New findings related to the treatment of anaphylaxis were covered at the recent 2004 Annual Meeting of the American Academy of Allergy, Asthma & Immunology (AAAAI) in San Francisco. Anaphylaxis is a severe allergic reaction that causes difficulty in breathing, loss of consciousness, and even death.
The most common substances to trigger this medical emergency are foods, insect stings, and medications. Symptoms typically begin within minutes of exposure, and range from hives, skin redness, vomiting, diarrhea, and feeling of "impending doom" to wheezing, chest pain, low blood pressure, and shock.
Anaphylaxis occurs when the immune system overreacts to an allergen, a normally harmless substance to which the person is allergic. When first exposed to the allergen, the body produces Immunoglobulin E (IgE) antibodies specific to the allergen. The antibodies then attach themselves to mast cells. When the body is exposed to the allergen again, the IgE antibodies can detect it, and they work to destroy it by causing the release of histamine and other chemicals from the mast cell. While these chemicals are necessary for destruction of the allergen, they also cause anaphylaxis if released in large quantities.
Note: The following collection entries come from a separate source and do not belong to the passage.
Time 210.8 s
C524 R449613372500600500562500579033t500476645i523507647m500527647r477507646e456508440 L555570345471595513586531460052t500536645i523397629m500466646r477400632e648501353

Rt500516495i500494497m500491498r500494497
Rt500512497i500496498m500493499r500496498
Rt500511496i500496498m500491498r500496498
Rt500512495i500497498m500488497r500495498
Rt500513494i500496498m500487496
According to the protocols developed by the Joint Task Force on Practice Parameters, including the AAAAI; the American College of Allergy, Asthma & Immunology; and the Joint Council of Allergy, Asthma & Immunology, the recommended treatment for anaphylaxis is intramuscular epinephrine, a route preferred to subcutaneous administration because it provides faster onset and higher blood levels. The recommended dose is 0.2 to 0.5 mg in adults and 0.01 mg/kg in children. However, according to results of a survey presented at the AAAAI meeting, pediatricians may not be treating anaphylaxis as effectively as they could. The survey, based on a case of a child presenting with anaphylaxis symptoms, found more than 90% of the pediatricians who responded would administer epinephrine as initial treatment but less than 50% would give it intramuscularly. Only 44% would observe the child in the emergency department for the recommended four hours after treatment.
Researchers at the William Beaumont Army Medical Center, El Paso, Texas, found similar results. A review of records of patients admitted with anaphylaxis found that only 52% of the episodes were treated with epinephrine, none administered intramuscularly. At discharge only 32% of patients received Rxs for epinephrine self-injectors; 16% received documented instructions on its use.
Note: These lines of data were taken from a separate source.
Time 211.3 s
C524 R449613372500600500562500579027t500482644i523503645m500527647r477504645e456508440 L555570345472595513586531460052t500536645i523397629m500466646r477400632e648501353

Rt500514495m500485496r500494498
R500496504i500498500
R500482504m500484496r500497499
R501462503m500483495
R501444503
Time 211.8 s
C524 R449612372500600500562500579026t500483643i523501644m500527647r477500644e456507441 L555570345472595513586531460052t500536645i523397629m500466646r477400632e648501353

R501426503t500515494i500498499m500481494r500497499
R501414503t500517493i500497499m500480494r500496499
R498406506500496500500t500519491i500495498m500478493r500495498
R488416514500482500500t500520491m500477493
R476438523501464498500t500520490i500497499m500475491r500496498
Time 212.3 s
Elisabeth Andrews, R.Ph., a retail pharmacist in New London, Conn., agrees that patients and parents need more education on proper use of epinephrine self-injectors. Parents rarely ask for instruction on operating the injectors even though injection trainers are available at most pharmacies, she said, and parents need to feel so comfortable with the injector that they don't panic during stressful moments when epinephrine is urgently needed.
At the meeting, Alkermes Inc. presented results from its phase I trials of inhaled epinephrine. The dry powder is administered via an inhaler similar to those used for treating asthma. According to the company, the epinephrine was rapidly absorbed, producing clinically effective blood levels.
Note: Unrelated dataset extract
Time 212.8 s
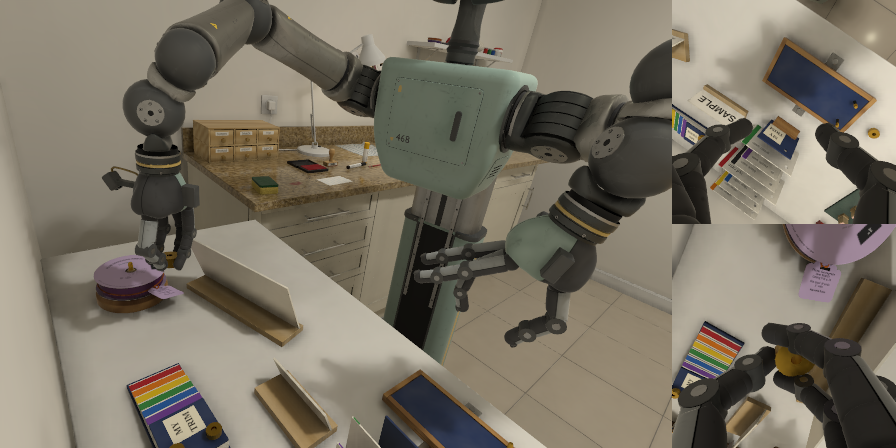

Another treatment under investigation is sublingual epinephrine. According to a study presented at the meeting, researchers at the University of Manitoba compared the sublingual and subcutaneous absorption of epinephrine in healthy men. Comparison, based on epinephrine levels, blood pressure, and heart rate, found epinephrine was absorbed sublingually without serious adverse effects.
Patients with allergies to environmental allergens can receive immunotherapy, consisting of solutions containing natural substances to which the patient is allergic, to desensitize them. Unfortunately, this type of desensitization is usually not possible for food allergies. A recent study, "Effect of Anti-IgE Therapy in Patients with Peanut Allergy" (NEJM 2003; 348:986-993), examined the effectiveness of monoclonal antibody against IgE in preventing peanut-induced anaphylaxis. Patients with known hypersensitivity to peanuts were given varied doses of the monoclonal antibody, then orally challenged with increasing quantities of peanut flour. The patients receiving the highest dose of antibody exhibited an increased threshold of sensitivity to peanuts from a level equivalent to one-half peanut to almost nine peanuts. While these patients were not desensitized to peanuts, the increased threshold would translate into protection from accidental ingestion.
While research continues on these improved treatment options, experts say healthcare providers must ensure the health of patients prone to anaphylaxis. They should strive to provide optimal treatment and to educate patients on symptoms of anaphylaxis and the use of self-injectors.